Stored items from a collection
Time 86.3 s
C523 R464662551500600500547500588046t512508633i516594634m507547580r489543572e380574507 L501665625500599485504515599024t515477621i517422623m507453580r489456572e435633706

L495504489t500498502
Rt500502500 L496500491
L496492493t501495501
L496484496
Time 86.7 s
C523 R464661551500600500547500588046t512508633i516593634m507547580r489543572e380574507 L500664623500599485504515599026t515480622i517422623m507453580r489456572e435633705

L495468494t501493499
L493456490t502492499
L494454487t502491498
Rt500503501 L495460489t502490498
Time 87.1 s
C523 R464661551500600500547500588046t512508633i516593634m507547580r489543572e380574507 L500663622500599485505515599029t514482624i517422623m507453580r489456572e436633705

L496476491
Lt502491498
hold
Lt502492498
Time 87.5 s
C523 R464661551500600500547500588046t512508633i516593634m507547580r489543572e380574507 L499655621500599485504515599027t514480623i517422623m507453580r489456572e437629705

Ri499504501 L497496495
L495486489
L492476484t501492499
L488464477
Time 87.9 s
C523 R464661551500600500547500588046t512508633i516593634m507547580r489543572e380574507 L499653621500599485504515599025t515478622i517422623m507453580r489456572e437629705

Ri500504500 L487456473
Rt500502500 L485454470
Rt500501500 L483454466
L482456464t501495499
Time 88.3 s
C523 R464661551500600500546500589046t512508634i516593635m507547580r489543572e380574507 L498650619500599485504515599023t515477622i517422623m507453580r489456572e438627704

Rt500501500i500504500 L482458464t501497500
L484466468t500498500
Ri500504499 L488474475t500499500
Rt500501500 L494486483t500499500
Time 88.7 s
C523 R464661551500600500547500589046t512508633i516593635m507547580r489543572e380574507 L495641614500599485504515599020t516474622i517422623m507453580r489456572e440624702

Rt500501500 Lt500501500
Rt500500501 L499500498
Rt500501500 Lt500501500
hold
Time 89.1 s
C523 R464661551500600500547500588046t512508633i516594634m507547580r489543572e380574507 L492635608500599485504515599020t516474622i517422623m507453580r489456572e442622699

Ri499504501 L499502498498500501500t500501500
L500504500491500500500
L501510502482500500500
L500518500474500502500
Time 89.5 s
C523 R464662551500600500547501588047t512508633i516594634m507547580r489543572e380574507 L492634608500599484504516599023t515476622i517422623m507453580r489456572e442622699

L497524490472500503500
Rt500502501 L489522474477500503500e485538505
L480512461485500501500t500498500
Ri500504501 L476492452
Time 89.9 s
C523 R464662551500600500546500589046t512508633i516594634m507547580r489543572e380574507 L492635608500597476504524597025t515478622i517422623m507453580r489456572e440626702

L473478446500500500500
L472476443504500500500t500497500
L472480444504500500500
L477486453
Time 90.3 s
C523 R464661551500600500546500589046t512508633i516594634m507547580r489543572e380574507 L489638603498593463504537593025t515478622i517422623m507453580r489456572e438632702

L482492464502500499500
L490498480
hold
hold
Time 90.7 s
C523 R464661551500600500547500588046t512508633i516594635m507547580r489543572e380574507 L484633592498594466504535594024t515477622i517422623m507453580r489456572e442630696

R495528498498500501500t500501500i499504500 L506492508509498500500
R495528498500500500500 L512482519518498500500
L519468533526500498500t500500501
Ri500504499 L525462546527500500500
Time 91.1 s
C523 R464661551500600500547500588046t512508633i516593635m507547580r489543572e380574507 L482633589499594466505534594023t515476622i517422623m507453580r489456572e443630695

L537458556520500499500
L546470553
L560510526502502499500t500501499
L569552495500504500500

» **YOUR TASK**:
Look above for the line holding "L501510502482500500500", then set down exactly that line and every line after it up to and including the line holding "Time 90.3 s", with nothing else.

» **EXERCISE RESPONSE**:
L501510502482500500500
L500518500474500502500
Time 89.5 s
C523 R464662551500600500547501588047t512508633i516594634m507547580r489543572e380574507 L492634608500599484504516599023t515476622i517422623m507453580r489456572e442622699

L497524490472500503500
Rt500502501 L489522474477500503500e485538505
L480512461485500501500t500498500
Ri500504501 L476492452
Time 89.9 s
C523 R464662551500600500546500589046t512508633i516594634m507547580r489543572e380574507 L492635608500597476504524597025t515478622i517422623m507453580r489456572e440626702

L473478446500500500500
L472476443504500500500t500497500
L472480444504500500500
L477486453
Time 90.3 s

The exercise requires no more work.